05.03  Kristof Calvo (Ecolo-Groen!): Mevrouw de minister, ik dank u voor uw uitgebreid antwoord. Ik stel vast dat u en het Federaal Agentschap voor Nucleaire Controle overgaan tot een interpretatie van de aanbevelingen van de Wetenschappelijke Raad voor Ioniserende Stralingen. De wetenschappelijke raad zegt niet dat hij een actualisering vraagt van de interne nota die hem in 2005 bezorgd is.
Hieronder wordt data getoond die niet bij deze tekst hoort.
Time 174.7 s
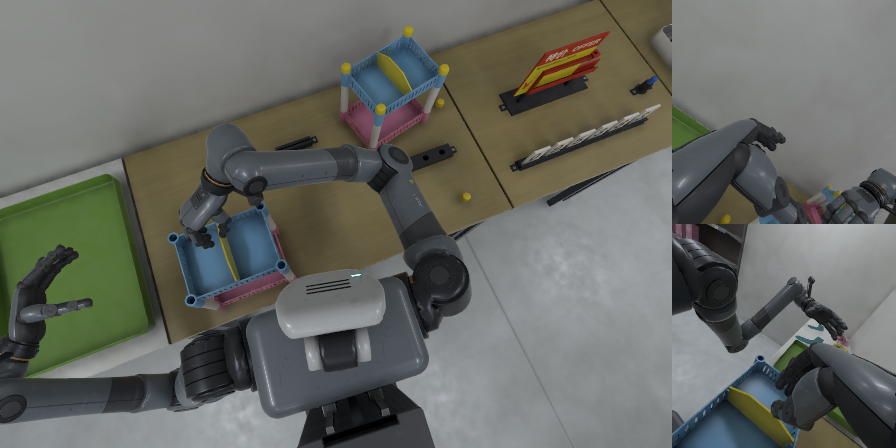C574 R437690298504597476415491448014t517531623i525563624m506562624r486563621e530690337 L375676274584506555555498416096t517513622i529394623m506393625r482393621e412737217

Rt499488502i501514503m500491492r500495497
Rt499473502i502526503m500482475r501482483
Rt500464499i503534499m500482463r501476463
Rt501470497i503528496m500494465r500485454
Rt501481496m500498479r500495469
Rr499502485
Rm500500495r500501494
De wetenschappelijke raad schrijft letterlijk: “Wij vragen een gelijkaardige strategienota betreffende de ontmanteling van de Belgische kerncentrales.” U houdt er de interpretatie op na dat zij vrede nemen met de actualisering van de interne nota.

 

Voorts is het goed dat er een aantal nieuwe wetgevende procedures in de pijplijn zitten. Wij kijken ernaar uit.

 

Het incident is gesloten.

L'incident est clos.

 

06 Vraag van de heer Kristof Calvo aan de minister van Binnenlandse Zaken over "de onverenigbaarheidsregels die gelden voor het FANC en voor andere overheidsinstanties uit de nucleaire sector" (nr. 4991)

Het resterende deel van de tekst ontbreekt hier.